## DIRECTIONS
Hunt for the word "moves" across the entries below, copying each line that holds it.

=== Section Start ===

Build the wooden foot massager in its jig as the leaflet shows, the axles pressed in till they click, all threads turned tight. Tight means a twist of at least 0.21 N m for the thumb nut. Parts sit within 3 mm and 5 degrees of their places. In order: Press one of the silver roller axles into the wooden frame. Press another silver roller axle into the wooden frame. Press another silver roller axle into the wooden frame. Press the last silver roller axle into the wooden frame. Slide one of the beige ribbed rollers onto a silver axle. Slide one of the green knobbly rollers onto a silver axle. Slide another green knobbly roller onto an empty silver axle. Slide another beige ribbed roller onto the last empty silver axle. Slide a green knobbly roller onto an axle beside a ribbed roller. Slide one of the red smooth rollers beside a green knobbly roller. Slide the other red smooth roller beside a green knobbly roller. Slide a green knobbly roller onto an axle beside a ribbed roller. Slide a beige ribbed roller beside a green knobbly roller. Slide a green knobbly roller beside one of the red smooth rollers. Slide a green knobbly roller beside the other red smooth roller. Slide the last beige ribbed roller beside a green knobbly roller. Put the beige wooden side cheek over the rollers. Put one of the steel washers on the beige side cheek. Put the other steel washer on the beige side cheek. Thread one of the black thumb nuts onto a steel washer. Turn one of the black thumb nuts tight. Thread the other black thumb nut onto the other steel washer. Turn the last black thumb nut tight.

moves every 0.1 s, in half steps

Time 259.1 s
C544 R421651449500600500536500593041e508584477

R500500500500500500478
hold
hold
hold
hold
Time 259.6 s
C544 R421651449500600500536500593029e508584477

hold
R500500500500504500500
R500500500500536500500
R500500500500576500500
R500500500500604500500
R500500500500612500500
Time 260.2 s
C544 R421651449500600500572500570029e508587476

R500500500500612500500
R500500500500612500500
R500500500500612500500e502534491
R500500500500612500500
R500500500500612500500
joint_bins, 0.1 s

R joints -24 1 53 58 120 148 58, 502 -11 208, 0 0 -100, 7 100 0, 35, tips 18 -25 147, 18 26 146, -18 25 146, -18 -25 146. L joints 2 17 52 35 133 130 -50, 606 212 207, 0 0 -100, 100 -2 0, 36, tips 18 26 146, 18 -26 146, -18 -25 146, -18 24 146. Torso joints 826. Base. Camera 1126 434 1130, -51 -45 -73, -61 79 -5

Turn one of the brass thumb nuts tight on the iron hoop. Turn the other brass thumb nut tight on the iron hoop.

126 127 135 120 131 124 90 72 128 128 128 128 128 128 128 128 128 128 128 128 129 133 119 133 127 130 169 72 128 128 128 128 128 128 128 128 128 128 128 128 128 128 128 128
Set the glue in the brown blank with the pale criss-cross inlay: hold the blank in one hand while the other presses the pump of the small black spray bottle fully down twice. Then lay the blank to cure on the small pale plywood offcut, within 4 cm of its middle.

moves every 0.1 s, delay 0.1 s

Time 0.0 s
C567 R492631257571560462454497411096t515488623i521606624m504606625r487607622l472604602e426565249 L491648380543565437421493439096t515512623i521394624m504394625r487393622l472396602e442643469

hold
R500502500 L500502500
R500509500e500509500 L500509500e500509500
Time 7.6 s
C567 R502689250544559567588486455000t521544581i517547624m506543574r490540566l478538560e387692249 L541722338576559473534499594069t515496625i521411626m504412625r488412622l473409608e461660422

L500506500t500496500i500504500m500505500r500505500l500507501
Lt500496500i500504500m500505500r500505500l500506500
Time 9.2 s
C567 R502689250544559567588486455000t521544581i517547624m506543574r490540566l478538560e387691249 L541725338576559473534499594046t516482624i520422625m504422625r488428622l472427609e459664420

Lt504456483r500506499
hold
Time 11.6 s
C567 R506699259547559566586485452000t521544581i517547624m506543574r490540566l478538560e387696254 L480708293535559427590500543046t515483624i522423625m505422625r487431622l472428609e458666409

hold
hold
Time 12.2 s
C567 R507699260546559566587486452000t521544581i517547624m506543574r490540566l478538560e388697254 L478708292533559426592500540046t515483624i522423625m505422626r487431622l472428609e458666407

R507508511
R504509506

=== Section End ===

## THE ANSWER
moves every 0.1 s, in half steps
moves every 0.1 s, delay 0.1 s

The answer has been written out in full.